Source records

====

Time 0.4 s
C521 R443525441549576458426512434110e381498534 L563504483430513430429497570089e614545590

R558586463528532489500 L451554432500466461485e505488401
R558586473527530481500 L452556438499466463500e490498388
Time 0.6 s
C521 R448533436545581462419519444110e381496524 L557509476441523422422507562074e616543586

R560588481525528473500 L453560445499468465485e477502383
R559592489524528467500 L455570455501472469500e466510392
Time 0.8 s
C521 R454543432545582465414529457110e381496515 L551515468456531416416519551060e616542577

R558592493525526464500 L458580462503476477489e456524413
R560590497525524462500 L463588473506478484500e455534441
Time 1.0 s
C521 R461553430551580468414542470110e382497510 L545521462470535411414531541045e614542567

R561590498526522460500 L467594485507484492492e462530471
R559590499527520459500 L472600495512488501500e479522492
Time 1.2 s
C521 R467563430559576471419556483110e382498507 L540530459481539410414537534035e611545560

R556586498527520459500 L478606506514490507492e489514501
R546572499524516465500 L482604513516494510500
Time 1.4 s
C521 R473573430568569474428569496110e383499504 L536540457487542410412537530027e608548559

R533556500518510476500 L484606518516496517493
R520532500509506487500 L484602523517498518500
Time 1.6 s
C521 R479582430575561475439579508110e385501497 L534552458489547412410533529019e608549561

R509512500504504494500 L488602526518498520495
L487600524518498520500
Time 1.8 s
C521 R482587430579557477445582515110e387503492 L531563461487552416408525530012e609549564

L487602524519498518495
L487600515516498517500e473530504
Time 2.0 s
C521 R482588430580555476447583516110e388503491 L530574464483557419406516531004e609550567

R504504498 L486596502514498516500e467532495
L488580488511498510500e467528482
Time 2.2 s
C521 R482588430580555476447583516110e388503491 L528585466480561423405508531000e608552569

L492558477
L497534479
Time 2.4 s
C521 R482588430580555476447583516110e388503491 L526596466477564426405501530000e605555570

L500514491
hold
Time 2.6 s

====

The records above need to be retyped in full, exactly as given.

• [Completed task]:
Time 0.4 s
C521 R443525441549576458426512434110e381498534 L563504483430513430429497570089e614545590

R558586463528532489500 L451554432500466461485e505488401
R558586473527530481500 L452556438499466463500e490498388
Time 0.6 s
C521 R448533436545581462419519444110e381496524 L557509476441523422422507562074e616543586

R560588481525528473500 L453560445499468465485e477502383
R559592489524528467500 L455570455501472469500e466510392
Time 0.8 s
C521 R454543432545582465414529457110e381496515 L551515468456531416416519551060e616542577

R558592493525526464500 L458580462503476477489e456524413
R560590497525524462500 L463588473506478484500e455534441
Time 1.0 s
C521 R461553430551580468414542470110e382497510 L545521462470535411414531541045e614542567

R561590498526522460500 L467594485507484492492e462530471
R559590499527520459500 L472600495512488501500e479522492
Time 1.2 s
C521 R467563430559576471419556483110e382498507 L540530459481539410414537534035e611545560

R556586498527520459500 L478606506514490507492e489514501
R546572499524516465500 L482604513516494510500
Time 1.4 s
C521 R473573430568569474428569496110e383499504 L536540457487542410412537530027e608548559

R533556500518510476500 L484606518516496517493
R520532500509506487500 L484602523517498518500
Time 1.6 s
C521 R479582430575561475439579508110e385501497 L534552458489547412410533529019e608549561

R509512500504504494500 L488602526518498520495
L487600524518498520500
Time 1.8 s
C521 R482587430579557477445582515110e387503492 L531563461487552416408525530012e609549564

L487602524519498518495
L487600515516498517500e473530504
Time 2.0 s
C521 R482588430580555476447583516110e388503491 L530574464483557419406516531004e609550567

R504504498 L486596502514498516500e467532495
L488580488511498510500e467528482
Time 2.2 s
C521 R482588430580555476447583516110e388503491 L528585466480561423405508531000e608552569

L492558477
L497534479
Time 2.4 s
C521 R482588430580555476447583516110e388503491 L526596466477564426405501530000e605555570

L500514491
hold
Time 2.6 s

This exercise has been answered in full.